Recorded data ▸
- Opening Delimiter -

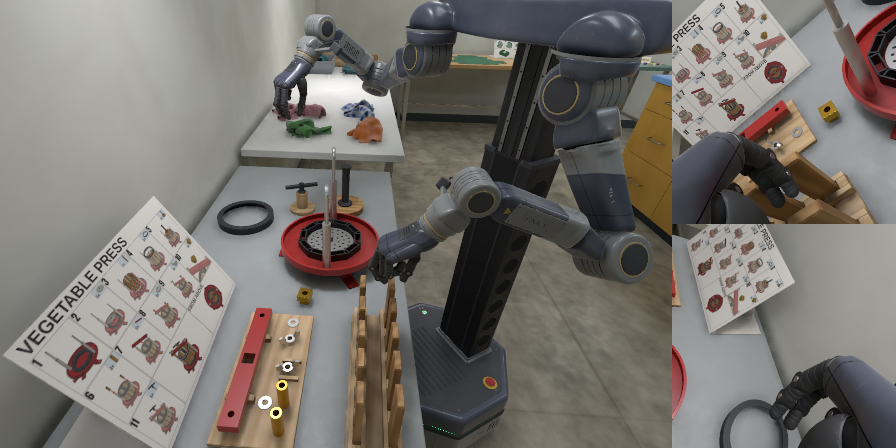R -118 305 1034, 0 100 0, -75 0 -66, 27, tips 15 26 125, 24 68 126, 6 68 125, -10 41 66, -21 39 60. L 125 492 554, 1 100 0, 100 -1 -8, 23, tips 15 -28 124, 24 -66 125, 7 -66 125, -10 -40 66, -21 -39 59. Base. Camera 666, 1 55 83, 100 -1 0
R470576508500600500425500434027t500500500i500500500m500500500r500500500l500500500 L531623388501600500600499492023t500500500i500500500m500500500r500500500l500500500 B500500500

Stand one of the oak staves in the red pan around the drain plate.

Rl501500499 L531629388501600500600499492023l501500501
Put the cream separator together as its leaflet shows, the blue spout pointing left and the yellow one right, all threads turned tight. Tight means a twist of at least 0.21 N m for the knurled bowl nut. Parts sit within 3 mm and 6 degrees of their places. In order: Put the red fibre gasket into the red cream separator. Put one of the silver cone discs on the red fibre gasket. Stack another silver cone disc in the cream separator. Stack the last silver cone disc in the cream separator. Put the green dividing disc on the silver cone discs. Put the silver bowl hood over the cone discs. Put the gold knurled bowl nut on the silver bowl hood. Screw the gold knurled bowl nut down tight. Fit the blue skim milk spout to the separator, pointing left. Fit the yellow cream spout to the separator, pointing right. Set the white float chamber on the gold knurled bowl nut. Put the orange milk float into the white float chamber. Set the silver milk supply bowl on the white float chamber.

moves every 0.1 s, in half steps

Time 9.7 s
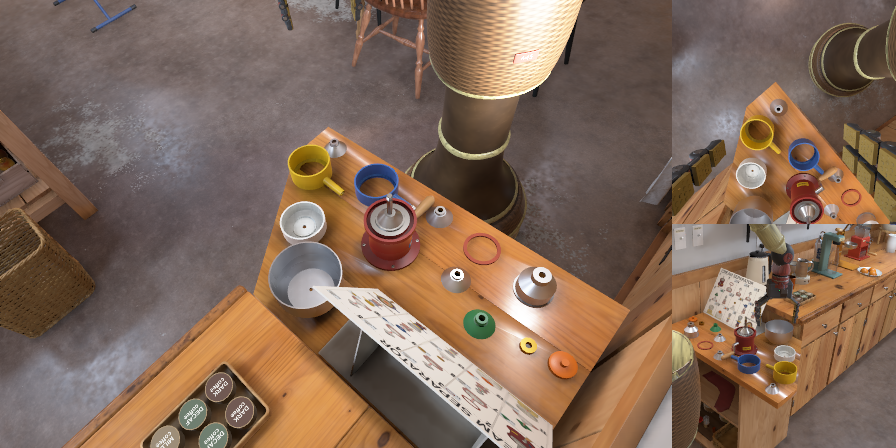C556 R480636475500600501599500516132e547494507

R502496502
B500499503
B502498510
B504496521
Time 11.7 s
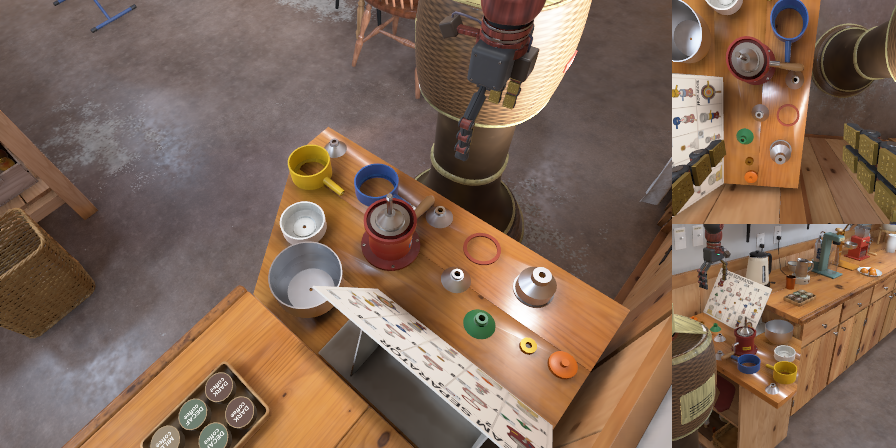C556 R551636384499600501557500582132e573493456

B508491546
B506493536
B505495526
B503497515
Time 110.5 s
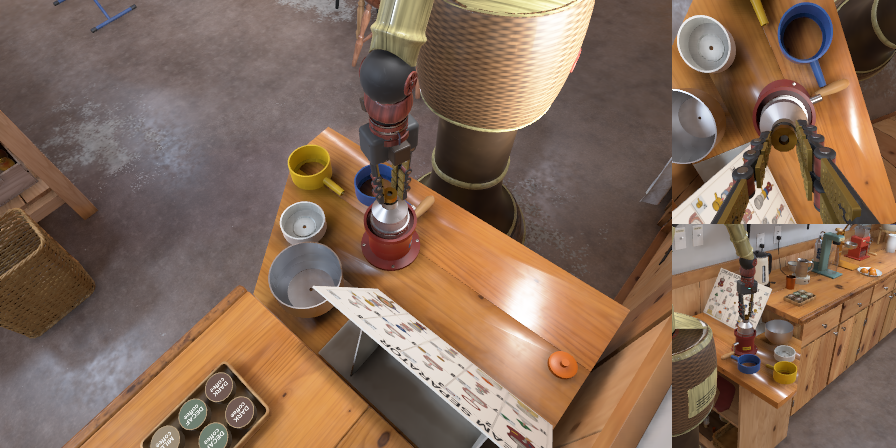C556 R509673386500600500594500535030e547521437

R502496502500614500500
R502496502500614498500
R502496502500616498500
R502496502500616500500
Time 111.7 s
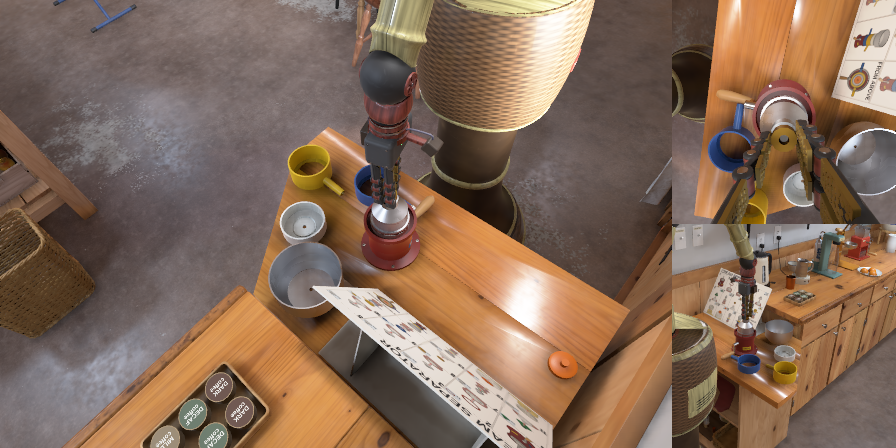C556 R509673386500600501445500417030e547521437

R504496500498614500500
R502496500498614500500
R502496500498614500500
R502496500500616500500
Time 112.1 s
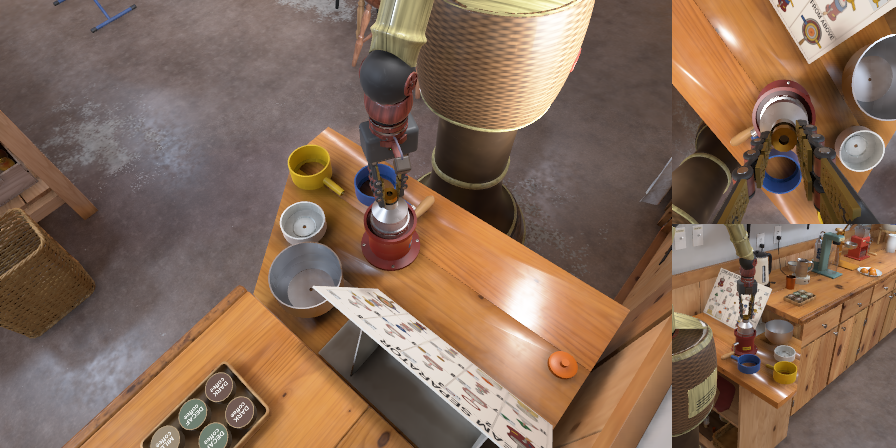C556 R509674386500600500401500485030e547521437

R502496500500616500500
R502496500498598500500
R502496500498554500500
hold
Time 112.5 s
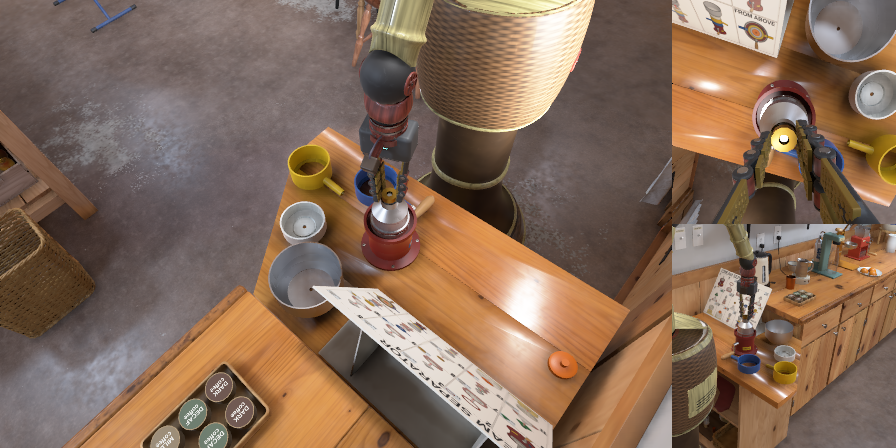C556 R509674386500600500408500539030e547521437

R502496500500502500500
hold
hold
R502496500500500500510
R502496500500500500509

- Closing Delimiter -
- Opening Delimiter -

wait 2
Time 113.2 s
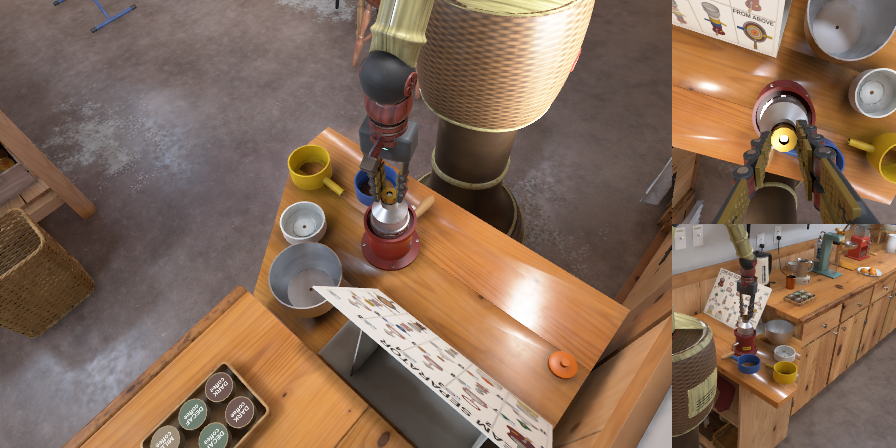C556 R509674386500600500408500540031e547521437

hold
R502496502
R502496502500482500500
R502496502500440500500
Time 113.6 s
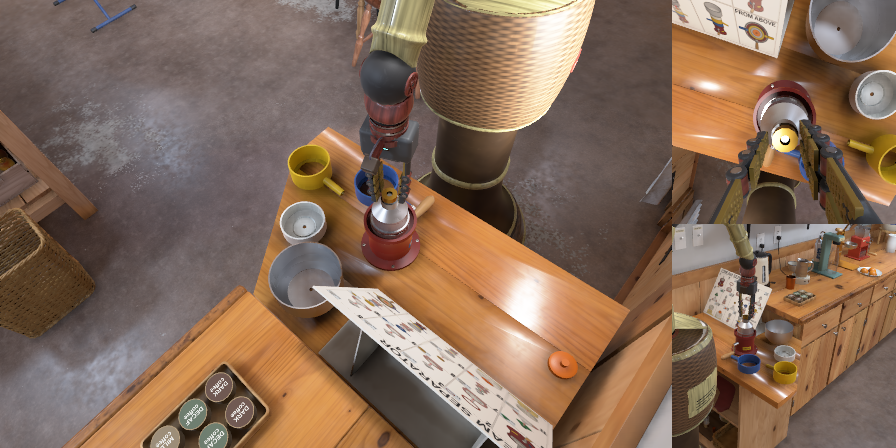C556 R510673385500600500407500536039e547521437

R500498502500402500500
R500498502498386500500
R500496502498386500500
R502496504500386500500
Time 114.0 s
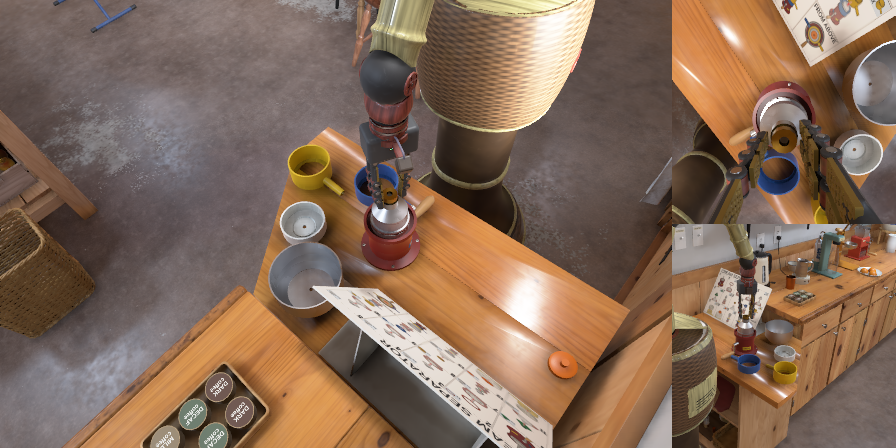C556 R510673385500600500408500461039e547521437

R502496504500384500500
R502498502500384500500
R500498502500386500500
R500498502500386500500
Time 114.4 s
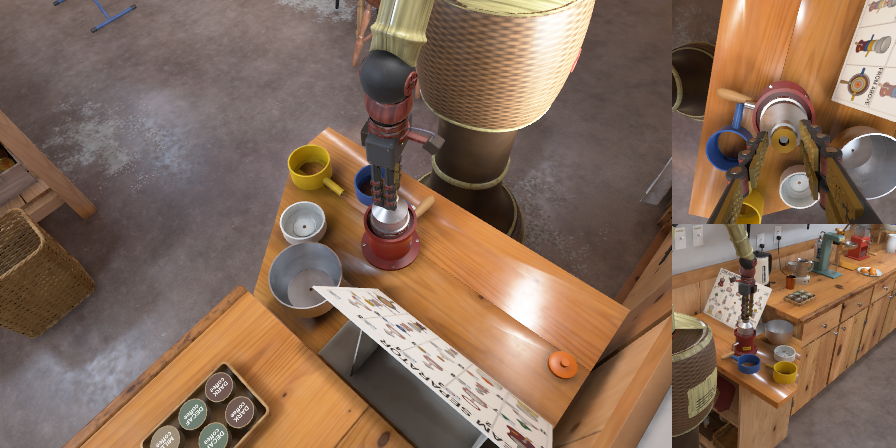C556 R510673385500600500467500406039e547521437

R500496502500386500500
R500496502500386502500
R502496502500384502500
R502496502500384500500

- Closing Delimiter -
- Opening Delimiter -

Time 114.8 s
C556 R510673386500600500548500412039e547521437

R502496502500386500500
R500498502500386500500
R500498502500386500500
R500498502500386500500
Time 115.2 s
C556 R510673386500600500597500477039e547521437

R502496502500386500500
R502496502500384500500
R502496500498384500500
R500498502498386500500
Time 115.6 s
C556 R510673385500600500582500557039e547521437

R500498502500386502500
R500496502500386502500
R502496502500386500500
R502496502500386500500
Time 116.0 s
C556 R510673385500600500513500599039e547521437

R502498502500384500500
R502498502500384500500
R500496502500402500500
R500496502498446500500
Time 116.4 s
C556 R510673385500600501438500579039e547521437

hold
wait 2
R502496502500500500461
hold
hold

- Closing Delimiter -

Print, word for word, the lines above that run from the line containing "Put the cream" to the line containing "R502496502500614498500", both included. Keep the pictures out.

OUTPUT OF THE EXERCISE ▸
Put the cream separator together as its leaflet shows, the blue spout pointing left and the yellow one right, all threads turned tight. Tight means a twist of at least 0.21 N m for the knurled bowl nut. Parts sit within 3 mm and 6 degrees of their places. In order: Put the red fibre gasket into the red cream separator. Put one of the silver cone discs on the red fibre gasket. Stack another silver cone disc in the cream separator. Stack the last silver cone disc in the cream separator. Put the green dividing disc on the silver cone discs. Put the silver bowl hood over the cone discs. Put the gold knurled bowl nut on the silver bowl hood. Screw the gold knurled bowl nut down tight. Fit the blue skim milk spout to the separator, pointing left. Fit the yellow cream spout to the separator, pointing right. Set the white float chamber on the gold knurled bowl nut. Put the orange milk float into the white float chamber. Set the silver milk supply bowl on the white float chamber.

moves every 0.1 s, in half steps

Time 9.7 s
C556 R480636475500600501599500516132e547494507

R502496502
B500499503
B502498510
B504496521
Time 11.7 s
C556 R551636384499600501557500582132e573493456

B508491546
B506493536
B505495526
B503497515
Time 110.5 s
C556 R509673386500600500594500535030e547521437

R502496502500614500500
R502496502500614498500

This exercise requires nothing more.